Furthermore, we found that the two experiments that introduced flow-dependent information did not accurately predict the strongest magnitude and temporal evolution of the ‘Saudel’ intensity (
Figure 7). To analyze whether it is the effect of the number of ensemble members, a single forecast for Saudel was performed using a 20-member ensemble (similar to
Section 4.1). However, increasing the ensemble members did not significantly improve the results (not shown). Next, we will diagnose these failed cases and identify possible causes to further improve the system. There are also some fluctuations in the “fall” experiment for different TC cases. It is worth analyzing the reasons for the different effects of different cases. Is it related to the intensity scale of the TC itself or the external environmental factors (e.g., sea surface temperature)?

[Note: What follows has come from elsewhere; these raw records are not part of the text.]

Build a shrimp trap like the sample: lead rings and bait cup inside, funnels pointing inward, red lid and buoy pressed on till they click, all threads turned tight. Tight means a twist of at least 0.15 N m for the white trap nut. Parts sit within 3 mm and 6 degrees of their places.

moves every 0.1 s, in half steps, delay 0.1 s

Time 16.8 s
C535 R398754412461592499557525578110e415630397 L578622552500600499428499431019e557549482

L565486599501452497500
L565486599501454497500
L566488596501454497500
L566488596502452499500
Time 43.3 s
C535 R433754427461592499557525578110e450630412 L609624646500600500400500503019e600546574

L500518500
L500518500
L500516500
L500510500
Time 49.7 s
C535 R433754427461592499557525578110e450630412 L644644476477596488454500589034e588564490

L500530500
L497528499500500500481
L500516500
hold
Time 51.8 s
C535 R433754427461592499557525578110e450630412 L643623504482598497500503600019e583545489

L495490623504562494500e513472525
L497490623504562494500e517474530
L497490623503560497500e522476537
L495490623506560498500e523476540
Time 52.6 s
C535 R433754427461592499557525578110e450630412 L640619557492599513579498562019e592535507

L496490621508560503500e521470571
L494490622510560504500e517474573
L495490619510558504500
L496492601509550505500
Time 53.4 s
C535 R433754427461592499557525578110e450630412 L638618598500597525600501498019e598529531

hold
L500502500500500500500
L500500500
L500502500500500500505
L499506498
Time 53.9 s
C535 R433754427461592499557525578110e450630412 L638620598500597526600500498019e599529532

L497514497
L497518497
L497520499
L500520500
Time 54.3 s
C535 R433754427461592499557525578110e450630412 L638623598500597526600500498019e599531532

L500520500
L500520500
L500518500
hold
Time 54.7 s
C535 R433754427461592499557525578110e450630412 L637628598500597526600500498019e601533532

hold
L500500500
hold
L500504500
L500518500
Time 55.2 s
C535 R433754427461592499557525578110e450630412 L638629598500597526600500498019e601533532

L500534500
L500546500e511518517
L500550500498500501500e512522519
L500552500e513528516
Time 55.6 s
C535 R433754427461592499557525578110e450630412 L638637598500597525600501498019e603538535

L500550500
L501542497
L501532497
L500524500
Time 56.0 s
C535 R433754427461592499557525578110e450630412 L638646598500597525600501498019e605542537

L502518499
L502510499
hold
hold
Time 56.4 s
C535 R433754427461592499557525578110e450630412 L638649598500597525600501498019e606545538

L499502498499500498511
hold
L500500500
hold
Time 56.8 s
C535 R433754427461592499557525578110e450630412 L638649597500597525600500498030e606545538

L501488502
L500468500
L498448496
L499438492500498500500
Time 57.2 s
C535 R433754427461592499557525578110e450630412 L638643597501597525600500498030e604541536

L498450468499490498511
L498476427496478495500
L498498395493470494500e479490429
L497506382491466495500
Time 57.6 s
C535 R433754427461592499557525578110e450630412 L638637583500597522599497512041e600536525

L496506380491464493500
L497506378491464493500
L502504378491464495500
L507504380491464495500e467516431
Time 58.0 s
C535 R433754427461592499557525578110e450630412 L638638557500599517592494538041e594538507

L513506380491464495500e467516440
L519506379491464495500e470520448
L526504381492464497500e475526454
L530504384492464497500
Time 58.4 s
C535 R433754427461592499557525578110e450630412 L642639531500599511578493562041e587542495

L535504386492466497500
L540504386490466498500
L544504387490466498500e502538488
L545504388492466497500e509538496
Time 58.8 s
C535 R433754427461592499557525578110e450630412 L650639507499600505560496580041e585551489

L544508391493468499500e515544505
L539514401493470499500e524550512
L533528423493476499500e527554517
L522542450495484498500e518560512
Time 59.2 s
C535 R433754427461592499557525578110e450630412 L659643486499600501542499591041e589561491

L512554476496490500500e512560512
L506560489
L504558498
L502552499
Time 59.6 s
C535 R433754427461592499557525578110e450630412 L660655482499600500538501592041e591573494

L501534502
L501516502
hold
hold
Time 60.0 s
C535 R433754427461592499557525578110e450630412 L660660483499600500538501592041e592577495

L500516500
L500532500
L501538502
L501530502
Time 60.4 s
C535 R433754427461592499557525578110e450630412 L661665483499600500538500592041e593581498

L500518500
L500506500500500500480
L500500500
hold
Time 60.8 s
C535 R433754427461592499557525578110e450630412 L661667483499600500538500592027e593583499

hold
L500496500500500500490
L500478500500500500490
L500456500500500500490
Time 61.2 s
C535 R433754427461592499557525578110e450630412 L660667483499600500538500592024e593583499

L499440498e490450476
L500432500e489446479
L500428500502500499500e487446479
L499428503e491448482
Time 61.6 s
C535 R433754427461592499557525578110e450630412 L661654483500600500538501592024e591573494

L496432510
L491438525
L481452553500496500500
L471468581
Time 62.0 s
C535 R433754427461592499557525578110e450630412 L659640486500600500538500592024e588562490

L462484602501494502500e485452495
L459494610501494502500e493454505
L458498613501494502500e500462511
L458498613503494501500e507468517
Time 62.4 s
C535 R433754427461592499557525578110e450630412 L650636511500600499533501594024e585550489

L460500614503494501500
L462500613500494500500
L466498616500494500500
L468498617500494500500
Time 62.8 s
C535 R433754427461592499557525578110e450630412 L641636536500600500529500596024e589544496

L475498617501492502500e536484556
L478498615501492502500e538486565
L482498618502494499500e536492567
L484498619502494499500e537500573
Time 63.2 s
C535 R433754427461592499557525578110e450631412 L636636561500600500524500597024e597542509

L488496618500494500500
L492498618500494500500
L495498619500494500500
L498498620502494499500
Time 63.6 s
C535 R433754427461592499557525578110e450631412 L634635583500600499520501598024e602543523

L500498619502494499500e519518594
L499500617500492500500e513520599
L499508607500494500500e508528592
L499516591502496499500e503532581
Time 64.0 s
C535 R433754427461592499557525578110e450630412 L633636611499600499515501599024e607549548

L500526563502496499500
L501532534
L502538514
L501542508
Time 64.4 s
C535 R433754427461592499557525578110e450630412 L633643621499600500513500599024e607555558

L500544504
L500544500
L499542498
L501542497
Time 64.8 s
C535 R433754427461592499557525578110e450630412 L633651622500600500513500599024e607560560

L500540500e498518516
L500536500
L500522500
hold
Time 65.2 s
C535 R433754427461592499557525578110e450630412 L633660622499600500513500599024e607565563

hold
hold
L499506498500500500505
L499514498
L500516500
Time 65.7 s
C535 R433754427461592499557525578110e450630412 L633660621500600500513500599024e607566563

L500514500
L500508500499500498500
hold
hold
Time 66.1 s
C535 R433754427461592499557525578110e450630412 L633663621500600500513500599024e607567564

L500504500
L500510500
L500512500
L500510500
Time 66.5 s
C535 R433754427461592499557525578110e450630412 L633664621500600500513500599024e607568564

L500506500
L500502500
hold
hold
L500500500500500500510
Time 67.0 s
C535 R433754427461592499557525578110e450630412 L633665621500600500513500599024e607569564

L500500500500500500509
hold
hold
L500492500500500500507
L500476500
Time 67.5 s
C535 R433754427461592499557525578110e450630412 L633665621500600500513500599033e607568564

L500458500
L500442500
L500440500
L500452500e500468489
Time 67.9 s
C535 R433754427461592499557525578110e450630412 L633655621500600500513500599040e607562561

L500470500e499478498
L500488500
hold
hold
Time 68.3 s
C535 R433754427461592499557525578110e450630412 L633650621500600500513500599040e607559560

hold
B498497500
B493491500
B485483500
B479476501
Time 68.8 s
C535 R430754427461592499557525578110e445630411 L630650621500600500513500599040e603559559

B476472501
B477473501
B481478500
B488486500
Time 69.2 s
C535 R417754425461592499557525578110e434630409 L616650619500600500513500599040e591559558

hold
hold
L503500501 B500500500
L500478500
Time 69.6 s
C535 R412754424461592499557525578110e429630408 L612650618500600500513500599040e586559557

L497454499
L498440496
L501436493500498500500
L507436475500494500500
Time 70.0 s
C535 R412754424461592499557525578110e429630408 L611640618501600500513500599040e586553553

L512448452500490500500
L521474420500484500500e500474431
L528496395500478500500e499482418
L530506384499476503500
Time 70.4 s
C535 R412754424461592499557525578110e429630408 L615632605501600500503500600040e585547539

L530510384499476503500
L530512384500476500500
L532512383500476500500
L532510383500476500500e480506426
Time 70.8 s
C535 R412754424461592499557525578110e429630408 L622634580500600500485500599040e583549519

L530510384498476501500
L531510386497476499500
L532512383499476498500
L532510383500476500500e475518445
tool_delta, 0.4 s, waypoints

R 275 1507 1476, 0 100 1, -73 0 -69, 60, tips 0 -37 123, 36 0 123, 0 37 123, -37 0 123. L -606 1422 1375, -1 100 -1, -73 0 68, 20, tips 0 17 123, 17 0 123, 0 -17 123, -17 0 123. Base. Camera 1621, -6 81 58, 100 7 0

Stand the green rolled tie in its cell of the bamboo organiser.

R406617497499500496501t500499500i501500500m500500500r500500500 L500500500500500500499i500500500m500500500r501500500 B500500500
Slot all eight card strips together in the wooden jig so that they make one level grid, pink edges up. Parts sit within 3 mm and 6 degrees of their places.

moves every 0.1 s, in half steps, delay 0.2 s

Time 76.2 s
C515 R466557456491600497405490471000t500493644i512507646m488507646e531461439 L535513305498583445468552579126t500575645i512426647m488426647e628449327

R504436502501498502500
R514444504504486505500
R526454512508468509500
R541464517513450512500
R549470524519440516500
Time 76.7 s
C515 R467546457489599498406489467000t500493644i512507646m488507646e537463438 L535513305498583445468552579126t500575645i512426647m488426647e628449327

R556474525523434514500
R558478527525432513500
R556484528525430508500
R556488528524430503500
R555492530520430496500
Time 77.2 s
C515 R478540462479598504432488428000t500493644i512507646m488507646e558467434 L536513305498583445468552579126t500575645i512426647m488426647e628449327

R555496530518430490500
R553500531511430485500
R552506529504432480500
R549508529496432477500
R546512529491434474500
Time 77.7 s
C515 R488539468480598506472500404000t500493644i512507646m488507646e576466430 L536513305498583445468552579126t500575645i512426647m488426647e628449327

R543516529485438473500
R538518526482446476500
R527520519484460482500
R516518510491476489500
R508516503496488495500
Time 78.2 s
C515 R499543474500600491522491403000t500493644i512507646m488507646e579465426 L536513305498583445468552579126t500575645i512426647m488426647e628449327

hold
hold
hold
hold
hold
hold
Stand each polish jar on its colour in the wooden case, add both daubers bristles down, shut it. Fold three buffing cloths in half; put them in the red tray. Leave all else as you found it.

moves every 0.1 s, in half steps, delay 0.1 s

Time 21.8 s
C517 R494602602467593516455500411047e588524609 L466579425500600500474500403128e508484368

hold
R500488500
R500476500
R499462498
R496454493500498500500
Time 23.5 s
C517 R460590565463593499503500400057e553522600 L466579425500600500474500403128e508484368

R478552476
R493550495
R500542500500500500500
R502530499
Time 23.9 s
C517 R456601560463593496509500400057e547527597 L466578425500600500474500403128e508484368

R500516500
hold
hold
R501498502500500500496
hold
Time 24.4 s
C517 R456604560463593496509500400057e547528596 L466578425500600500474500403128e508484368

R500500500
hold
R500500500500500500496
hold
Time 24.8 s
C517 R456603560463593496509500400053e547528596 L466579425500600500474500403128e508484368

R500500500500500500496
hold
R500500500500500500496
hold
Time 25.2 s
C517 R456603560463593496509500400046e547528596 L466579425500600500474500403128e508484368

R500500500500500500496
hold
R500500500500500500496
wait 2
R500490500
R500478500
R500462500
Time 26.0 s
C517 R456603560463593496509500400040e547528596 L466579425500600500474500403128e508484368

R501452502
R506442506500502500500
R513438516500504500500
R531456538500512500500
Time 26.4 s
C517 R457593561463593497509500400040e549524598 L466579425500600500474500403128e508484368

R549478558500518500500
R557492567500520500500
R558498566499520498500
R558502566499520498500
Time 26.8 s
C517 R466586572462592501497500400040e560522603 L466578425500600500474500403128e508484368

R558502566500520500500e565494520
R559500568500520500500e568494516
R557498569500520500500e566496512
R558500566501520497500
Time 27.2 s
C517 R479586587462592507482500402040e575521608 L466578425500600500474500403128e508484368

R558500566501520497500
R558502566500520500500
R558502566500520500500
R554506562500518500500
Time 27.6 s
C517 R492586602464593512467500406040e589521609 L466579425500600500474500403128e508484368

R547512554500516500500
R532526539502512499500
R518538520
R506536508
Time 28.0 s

We only assessed the effect of the variance of control variables, the correlation is also an important part of the background error covariance. A covariance model with full flow dependence needs to be evaluated to investigate the combined effect of flow-dependent variance and correlation. Finally, the main disadvantage of En4DVar is its high computational cost. Whether the gradient descent information (such as direction) of the previous member can be used to accelerate the solution algorithm of the next member based on the similarity of the minimization process of each ensemble member is also a direction worthy of further exploration.